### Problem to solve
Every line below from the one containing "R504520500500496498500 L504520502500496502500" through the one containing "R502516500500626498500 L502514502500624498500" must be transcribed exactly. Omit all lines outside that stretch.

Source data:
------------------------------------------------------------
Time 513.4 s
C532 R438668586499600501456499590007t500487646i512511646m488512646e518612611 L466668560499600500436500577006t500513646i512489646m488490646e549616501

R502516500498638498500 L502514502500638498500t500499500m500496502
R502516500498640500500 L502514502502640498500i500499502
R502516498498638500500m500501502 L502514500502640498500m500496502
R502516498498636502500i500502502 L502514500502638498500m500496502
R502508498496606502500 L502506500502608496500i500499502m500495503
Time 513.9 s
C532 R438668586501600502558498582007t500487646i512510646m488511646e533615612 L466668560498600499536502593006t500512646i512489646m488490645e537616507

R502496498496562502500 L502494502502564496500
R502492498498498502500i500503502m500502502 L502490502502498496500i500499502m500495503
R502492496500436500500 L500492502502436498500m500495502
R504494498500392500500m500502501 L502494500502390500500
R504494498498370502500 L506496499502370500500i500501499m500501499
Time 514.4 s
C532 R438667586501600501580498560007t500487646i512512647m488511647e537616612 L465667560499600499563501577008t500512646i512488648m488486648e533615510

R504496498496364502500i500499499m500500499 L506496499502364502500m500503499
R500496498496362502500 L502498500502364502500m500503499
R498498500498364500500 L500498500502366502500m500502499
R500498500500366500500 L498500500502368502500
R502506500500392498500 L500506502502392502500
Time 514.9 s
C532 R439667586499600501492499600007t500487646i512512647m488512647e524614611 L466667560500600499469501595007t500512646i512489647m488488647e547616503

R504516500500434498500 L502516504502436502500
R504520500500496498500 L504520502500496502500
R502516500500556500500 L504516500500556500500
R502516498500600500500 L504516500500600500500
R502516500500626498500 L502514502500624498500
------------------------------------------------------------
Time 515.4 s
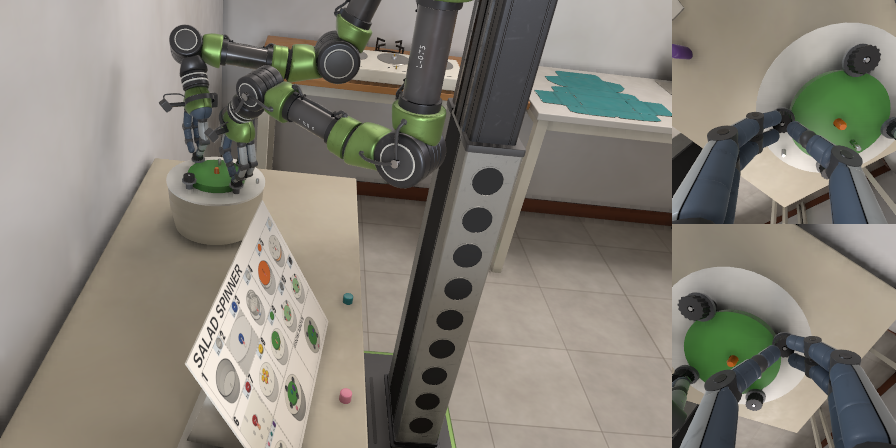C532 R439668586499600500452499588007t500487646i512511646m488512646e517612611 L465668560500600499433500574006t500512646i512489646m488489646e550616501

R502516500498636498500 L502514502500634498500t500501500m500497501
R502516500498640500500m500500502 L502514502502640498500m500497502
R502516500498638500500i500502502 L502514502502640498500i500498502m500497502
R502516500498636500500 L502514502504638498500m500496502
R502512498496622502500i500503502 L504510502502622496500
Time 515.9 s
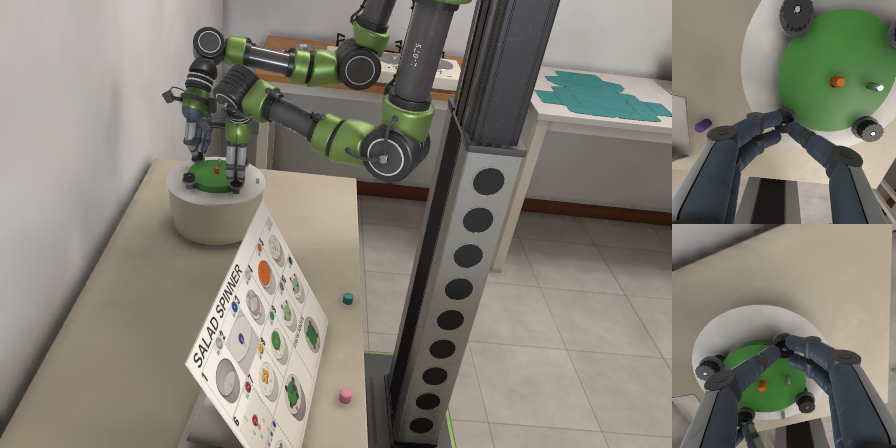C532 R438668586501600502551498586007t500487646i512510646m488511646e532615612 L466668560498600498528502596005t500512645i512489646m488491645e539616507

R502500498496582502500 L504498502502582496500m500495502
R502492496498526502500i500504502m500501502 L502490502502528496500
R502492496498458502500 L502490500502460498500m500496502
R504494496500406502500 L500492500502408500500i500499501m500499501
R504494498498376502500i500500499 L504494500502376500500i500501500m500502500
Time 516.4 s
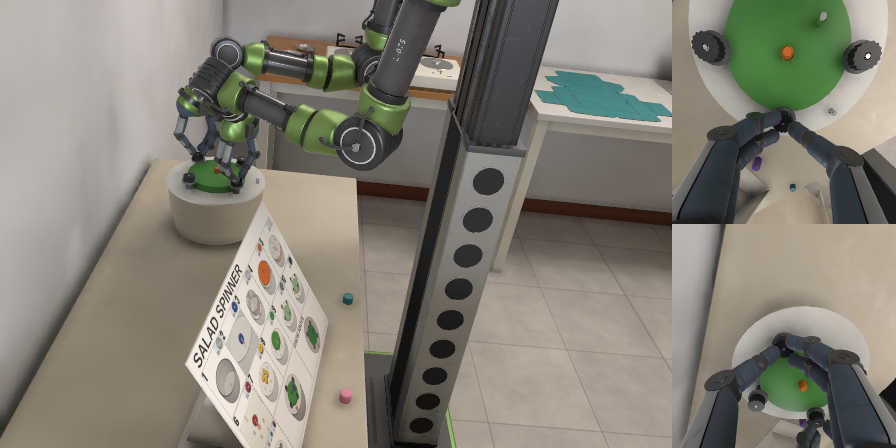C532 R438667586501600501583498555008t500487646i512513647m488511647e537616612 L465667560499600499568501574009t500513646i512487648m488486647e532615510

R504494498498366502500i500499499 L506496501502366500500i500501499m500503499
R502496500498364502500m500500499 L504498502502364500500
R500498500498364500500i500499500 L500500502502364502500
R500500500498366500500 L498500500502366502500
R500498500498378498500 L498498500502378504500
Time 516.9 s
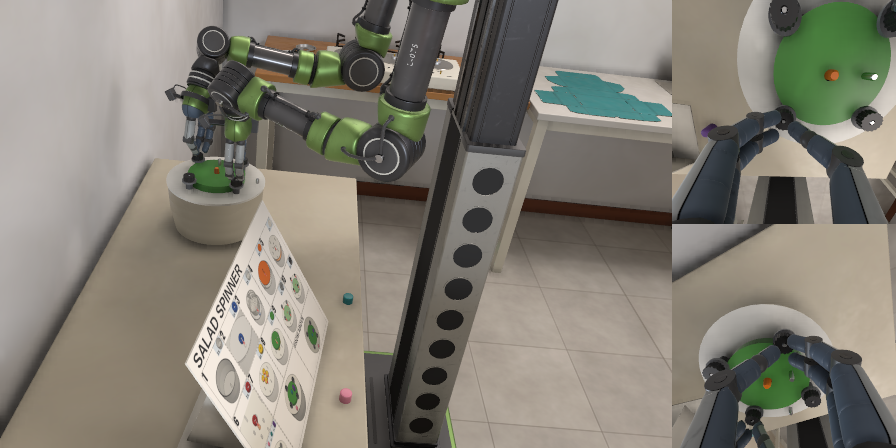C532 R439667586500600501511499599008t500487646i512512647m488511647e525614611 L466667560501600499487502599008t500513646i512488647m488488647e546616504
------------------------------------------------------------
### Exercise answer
R504520500500496498500 L504520502500496502500
R502516500500556500500 L504516500500556500500
R502516498500600500500 L504516500500600500500
R502516500500626498500 L502514502500624498500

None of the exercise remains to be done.